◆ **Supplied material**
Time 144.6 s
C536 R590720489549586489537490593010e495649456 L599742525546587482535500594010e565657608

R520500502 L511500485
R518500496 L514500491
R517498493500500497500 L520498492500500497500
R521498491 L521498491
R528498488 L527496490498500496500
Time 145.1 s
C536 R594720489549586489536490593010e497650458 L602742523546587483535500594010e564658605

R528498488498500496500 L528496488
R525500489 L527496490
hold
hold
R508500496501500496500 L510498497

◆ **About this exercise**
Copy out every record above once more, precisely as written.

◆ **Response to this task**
Time 144.6 s
C536 R590720489549586489537490593010e495649456 L599742525546587482535500594010e565657608

R520500502 L511500485
R518500496 L514500491
R517498493500500497500 L520498492500500497500
R521498491 L521498491
R528498488 L527496490498500496500
Time 145.1 s
C536 R594720489549586489536490593010e497650458 L602742523546587483535500594010e564658605

R528498488498500496500 L528496488
R525500489 L527496490
hold
hold
R508500496501500496500 L510498497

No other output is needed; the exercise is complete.